Search code examples
gitgit-filter-branchbfg-repo-cleanersvn2git

How to delete old/historic Git objects which are no longer in HEAD?


I have a Git repository with nearly 300k commits of over two decades. This repository is the result of a migration from SVN to Git, so I'm free to rewrite history. It has a single branch only and no tags.

Very often, files were added in commits and then removed later on, leaving objects in the repository which I don't want to keep.

How can I unconditionally delete all objects that are no longer in HEAD?

Things I've tried:

  • Both BFG and git filter-branch do not seem to cover this use case (without me writing a script that retrieves all the old object IDs).
  • The Git repository is being migrated (repeatedly in CI, until I'm satisfied with the result) with KDE's svn2git, but its rules do not seem cover this use case either.

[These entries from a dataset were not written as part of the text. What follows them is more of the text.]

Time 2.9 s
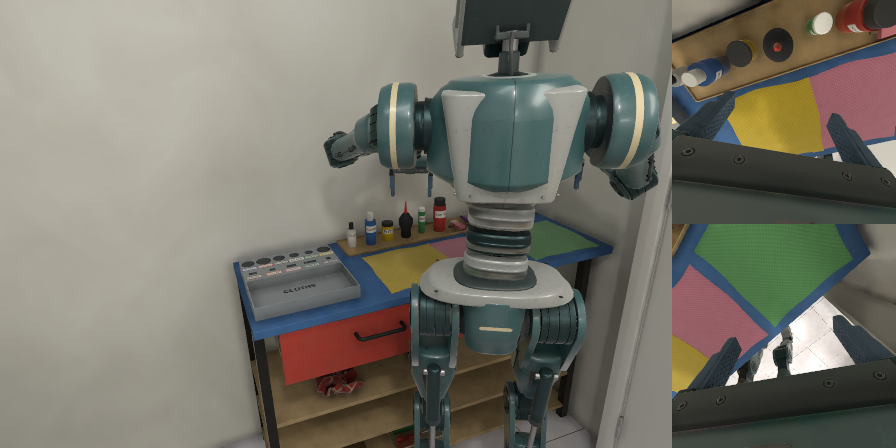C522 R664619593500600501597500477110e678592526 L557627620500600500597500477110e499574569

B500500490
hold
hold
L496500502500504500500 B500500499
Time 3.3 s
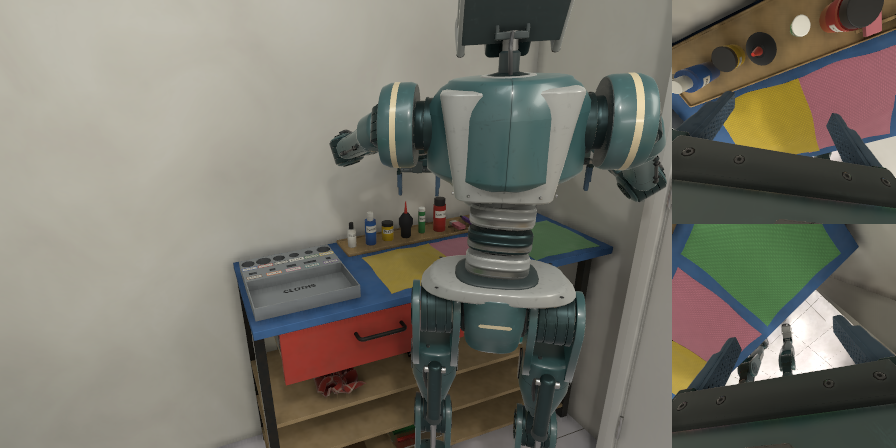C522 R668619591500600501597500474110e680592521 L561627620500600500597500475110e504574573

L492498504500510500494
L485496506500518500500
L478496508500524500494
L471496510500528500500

I'm not sure if/how git-filter-repo could do this.

EDIT:

For clarification: My ultimate goal is to reduce the repository size while still keeping a maximum amount of history. Over the years, many files (binary files too - small and large ones) were committed and deleted later on. A large repository leads to slow clones, a slow Git CLI, and various issues in other tools (e.g. CI).


Solution

  • Personally, I would use the BFG for this sort of task (I am the author of the BFG, so maybe that's not surprising!), tho' it behaves in a way that is perhaps not ideal given what you're asking for - you're saying "delete all objects that are no longer in HEAD", and technically speaking, this command will do that:

    bfg --delete-files "*"
    

    ...it's saying "delete any file", but because the BFG protects your HEAD commit, your head commit will stay unchanged, with all it's files intact.

    However, perhaps undesirably, the implementation of this particular --delete-files parameter will remove those files from earlier commits, so the result is that pretty much all prior commits will have all files wiped - you can see that looking at this HEAD commit here - all files are preserved from the original commit, but they appear to have been all suddenly introduced just with the latest commit:

    https://github.com/bfg-repo-cleaner-demos/rails-with-all-non-head-files-deleted/commit/b689725edf03b86c31dc3e8d589fd01c0435ec8c

    Another approach with the BFG is to use the --strip-blobs-with-ids parameter, which is much more specific, but as you've noted, you would probably need to write a script to find out the blob ids for every single file that's not in the HEAD commit.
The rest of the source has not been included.